Weiters muss auch die funktionelle Unabhängigkeit gewährleistet sein, welche in der Freiheit von fremden Weisungen in Bezug auf Inhalt und Umfang der Tätigkeit der Kontrollstelle besteht. Zu beachten ist in diesem Zusammenhang, dass durch das erste BVRBG (B-VG-Novelle 2008)[15] die Möglichkeit des zuständigen Gesetzgebers geschaffen wurde, bestimmte in Art 20 Abs 2 genannte Organe weisungsfrei zu stellen. In diesem Lichte erscheint die Aufrechterhaltung der Weisungsfreiheit der DSK in Verfassungsrang (§ 37 Abs 1 DSG 2000) fragwürdig. Problematisch ist weiters, dass gemäß Art 20 Abs 2 iVm Art 151 Abs 38 B-VG bei Organen iSd Art 20 Abs 2 B-VG angemessene staatliche Aufsichtsrechte zugunsten der ressortzuständigen obersten Organe vorzusehen sind (dies als Ausfluss der Durchbrechung des Weisungszusammenhangs; vgl nunmehr § 38 Abs 2 DSG 2000). In diesem Zusammenhang sei darauf hingewiesen, dass staatliche Aufsichtsrechte nach Art des Art 20 Abs 2 B-VG – so die Ansicht der Kommission in ihrer begründeten Stellungnahme[16] – der völligen Unabhängigkeit der Kontrollstelle diametral entgegensteht. Diese Auslegung ist auch für Art 8 Abs 3 GRC zu beachten.[17]

Zuletzt ist auch die materielle Unabhängigkeit der Kontrollstelle zu gewährleisten, dh die Verfügungskompetenz über einen eigenständigen Haushalt. Auch dies wird von der Kommission in ihrer begründeten Stellungnahme kritisiert. Sie ist ersichtlich der Auffassung, dass die im DSG 2000 verankerte Organisationsstruktur der DSK problematisch sei, dass die DSK vom Bundeskanzleramt abhängig sei, da die Behörde weder eine eigene Personal- und Sachhoheit, noch ein eigenes Budget zur Verfügung steht (vgl § 38 Abs 2 DSG 2000).

Als Fazit bleibt daher festzuhalten, dass die vom Unionsrecht geforderte Unabhängigkeit sowohl vom EuGH als auch von der Kommission umfassend interpretiert wird. Folglich darf bezweifelt werden, dass Österreich einem Vertragsverletzungsverfahren, und vergleicht man die Entscheidung des Gerichtshofes Kommission/Deutschland, auch einer Verurteilung durch dem EuGH, entgehen kann, zumal die bestehende organisatorische Ausgestaltung der DSK – so die Ansicht der europäischen Organe zu Art 28 RL 95/46/EG – nicht den Vorgaben des Unionsrechts entspricht. Diese Auslegung ist auch auf Art 8 Abs 3 GRC zu übertragen.

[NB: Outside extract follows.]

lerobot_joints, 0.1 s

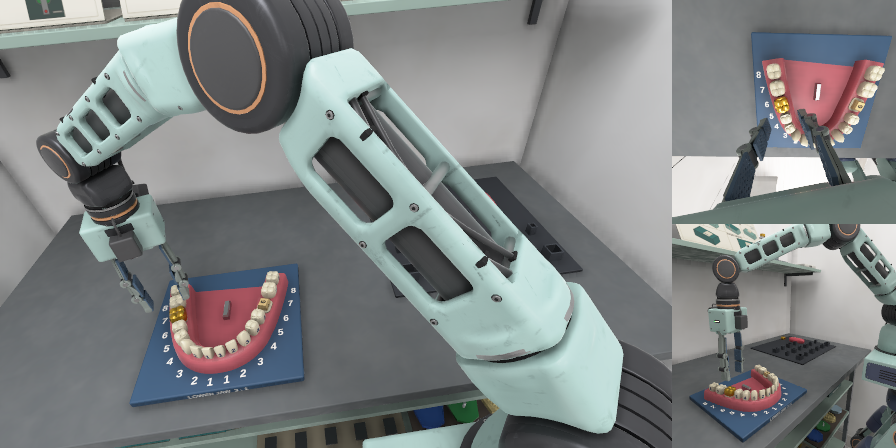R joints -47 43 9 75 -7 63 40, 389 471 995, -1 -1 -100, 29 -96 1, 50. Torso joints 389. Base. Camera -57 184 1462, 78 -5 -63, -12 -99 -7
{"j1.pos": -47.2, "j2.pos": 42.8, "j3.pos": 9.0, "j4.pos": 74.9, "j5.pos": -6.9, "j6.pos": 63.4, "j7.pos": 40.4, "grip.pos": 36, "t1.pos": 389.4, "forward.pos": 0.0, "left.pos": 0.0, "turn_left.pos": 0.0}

Zuletzt stellt sich noch die Frage, inwiefern der offensichtlich als eigenständige Rechtschutzgarantie konzipierte Art 8 Abs 3 der Charta mit Art 47 GRC, der vergleichbar Art 6 Abs 1 iVm Art 13 EMRK das Recht auf eine wirksame Beschwerde und ein Recht auf ein faires Verfahren vorsieht, vereinbar ist und systematisch zusammenhängt. Weder aus dem Normtext noch aus den Erläuterungen lassen sich diesbezüglich systematische Hinweise entnehmen. ME wird davon auszugehen sein, dass Art 8 Abs 3 GRC keine isoliert zu betrachtende Rechtsschutzgarantie darstellt, sondern die „allgemeinen Rechtswegegarantien“ des Art 47 insofern ergänzt und präzisiert.

III. Ergebnis

Die bestehende organisatorische Ausgestaltung der DSK dürfte mit den Vorgaben des Unionsrechts in Widerspruch. Die weitere Entwicklung im anhängigen Vertragsverletzungsverfahren bleibt mit Spannung abzuwarten. Jedenfalls wird davon auszugehen sein, dass eine Novelle des DSG 2000 zumindest in Erwägung zu ziehen sein wird, um (auch) den Vorgaben der Charta vollends gerecht zu werden.

Dr. Nicolas Raschauer ist Inhaber des Lehrstuhls für öffentliches Unternehmensrecht an der JKU Linz, Institut für Staatsrecht und Politische Wissenschaften.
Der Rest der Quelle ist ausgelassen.